I’ve been pondering for a while on how to showcase some replay functionality in our AMPS product in a way that’s general enough that everyone understands the concept, yet provides a solution metaphor that easily translates into other domains. Ideally, the data would be from some real-world system, where time-series, ordering, and content filtering could be useful (again, leveraging the features of the product I’m trying to explain.)
One thing is for certain: whether you’re building a demo for your product or just trying to practice skills in big data, YOU NEED DATA. While Fisher’s Iris data set from the 1930’s is great for text book explanations of clustering, k-means, and some machine learning concepts, it doesn’t really exercise the cutting edge technologies that are designed for today’s large scale problem domains.

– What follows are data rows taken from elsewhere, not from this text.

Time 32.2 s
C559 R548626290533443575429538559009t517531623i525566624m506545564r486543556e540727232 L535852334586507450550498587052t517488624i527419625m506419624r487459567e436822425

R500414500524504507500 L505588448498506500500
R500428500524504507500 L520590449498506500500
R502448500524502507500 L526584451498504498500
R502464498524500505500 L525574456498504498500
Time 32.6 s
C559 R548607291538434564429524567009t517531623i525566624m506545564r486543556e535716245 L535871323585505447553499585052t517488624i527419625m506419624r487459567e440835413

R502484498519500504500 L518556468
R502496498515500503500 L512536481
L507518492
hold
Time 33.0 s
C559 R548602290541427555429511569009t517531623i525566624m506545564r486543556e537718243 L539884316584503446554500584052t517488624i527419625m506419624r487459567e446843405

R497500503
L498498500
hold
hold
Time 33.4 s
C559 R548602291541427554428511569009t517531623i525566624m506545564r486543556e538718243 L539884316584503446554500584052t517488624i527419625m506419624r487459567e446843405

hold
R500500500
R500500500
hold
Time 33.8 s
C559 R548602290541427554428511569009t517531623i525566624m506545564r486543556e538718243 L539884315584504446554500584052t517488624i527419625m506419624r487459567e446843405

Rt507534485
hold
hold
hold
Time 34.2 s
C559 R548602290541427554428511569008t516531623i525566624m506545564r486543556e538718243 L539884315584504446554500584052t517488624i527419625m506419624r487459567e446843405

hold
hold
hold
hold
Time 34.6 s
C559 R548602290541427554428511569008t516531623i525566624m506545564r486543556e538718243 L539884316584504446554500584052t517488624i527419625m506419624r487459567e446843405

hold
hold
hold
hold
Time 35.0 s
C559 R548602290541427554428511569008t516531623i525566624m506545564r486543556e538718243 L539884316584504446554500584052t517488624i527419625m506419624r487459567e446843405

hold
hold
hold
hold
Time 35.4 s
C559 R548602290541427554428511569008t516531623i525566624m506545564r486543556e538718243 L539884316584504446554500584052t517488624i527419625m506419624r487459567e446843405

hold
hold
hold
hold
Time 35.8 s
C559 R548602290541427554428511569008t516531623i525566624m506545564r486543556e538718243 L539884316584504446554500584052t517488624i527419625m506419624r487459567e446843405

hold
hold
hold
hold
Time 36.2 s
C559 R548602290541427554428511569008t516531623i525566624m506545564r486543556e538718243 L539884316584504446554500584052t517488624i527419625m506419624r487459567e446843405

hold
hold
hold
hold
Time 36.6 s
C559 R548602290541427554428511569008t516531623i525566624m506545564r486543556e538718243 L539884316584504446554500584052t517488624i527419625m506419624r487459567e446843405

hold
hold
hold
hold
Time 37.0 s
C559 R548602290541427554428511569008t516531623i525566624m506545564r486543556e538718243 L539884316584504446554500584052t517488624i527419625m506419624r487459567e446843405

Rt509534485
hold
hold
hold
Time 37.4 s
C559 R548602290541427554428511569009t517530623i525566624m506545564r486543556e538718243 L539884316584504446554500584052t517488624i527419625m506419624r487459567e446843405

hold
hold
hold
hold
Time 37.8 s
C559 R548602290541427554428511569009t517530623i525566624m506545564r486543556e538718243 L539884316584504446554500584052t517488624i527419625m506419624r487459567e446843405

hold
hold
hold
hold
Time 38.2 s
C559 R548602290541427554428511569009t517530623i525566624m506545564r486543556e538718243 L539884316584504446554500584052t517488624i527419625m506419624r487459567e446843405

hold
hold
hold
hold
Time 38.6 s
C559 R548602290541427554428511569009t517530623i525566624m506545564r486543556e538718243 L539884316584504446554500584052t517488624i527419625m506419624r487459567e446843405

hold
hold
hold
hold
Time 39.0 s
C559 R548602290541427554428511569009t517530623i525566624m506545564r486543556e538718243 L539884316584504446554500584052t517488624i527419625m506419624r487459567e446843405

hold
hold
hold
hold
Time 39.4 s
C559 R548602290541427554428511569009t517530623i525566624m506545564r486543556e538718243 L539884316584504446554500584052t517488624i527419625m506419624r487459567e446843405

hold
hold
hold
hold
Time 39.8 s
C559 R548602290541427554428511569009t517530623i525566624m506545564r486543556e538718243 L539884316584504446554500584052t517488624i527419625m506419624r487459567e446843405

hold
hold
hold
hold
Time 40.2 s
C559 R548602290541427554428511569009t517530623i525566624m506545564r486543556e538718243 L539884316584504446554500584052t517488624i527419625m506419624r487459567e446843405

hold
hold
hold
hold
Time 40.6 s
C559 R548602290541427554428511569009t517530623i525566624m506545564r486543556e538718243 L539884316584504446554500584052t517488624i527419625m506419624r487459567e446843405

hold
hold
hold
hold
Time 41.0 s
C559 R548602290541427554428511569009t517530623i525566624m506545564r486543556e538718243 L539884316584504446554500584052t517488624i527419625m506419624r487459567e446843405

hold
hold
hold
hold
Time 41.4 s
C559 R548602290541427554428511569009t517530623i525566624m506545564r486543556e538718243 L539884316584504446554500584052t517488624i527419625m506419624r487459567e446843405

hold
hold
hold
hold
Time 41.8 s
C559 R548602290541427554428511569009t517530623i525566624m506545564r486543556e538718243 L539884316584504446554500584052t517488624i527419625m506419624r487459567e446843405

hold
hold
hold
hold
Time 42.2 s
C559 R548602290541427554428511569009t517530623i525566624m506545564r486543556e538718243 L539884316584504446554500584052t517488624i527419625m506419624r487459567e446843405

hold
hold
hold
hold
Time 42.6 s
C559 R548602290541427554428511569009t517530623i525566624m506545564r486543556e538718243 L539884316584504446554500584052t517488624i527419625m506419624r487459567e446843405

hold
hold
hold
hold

Earlier this month, I came across one of the most fascinating datasets I’ve seen to date: The NBA Motion Tracking database. Since the 2013-2014 season, every NBA court has 6 cameras elevated above the playing field that samples the 10 players and ball (in 3 DIMENSIONS!) at 25 times per second. That’s HUGE! You have a list of distinct players, teams, shot locations, all packaged into a beautiful time series accessible data set. All game events combined are around 6 BILLION events from 2013 through 2015, including the standard games, playoffs, and all-star games. The ball metrics include the x, y, and radius, which tracks the ball in all 3 dimensions throughout the game.
Without a doubt, knowing that the NBA is tracking all of this data and making it accessible [1] has made BASKETBALL MY FAVORITE SPORT (sorry, Soccer!)
Why would the NBA be doing this? Just look at the stats on http://stats.nba.com, which track certain player performance metrics: speed, shot percentages, court coverage, etc. With this data, team owners could even do their own data science projects determining the rate at which certain players fatigue, becoming less effective. Or, imagine A/B testing combinations of players on your team to find the best lineup for the playoff games.
For my purpose, I just downloaded a subset of the data and assembled a visualization where I used AMPS for high performance replay of the messages to my browser using the AMPS Javascript client API and then ran visualizations through D3.js. Given that the data is tracking physical objects over time, it makes for a fun visualization that requires little explanation. If you want to check it out, it’s here: http://replay.demo.crankuptheamps.com.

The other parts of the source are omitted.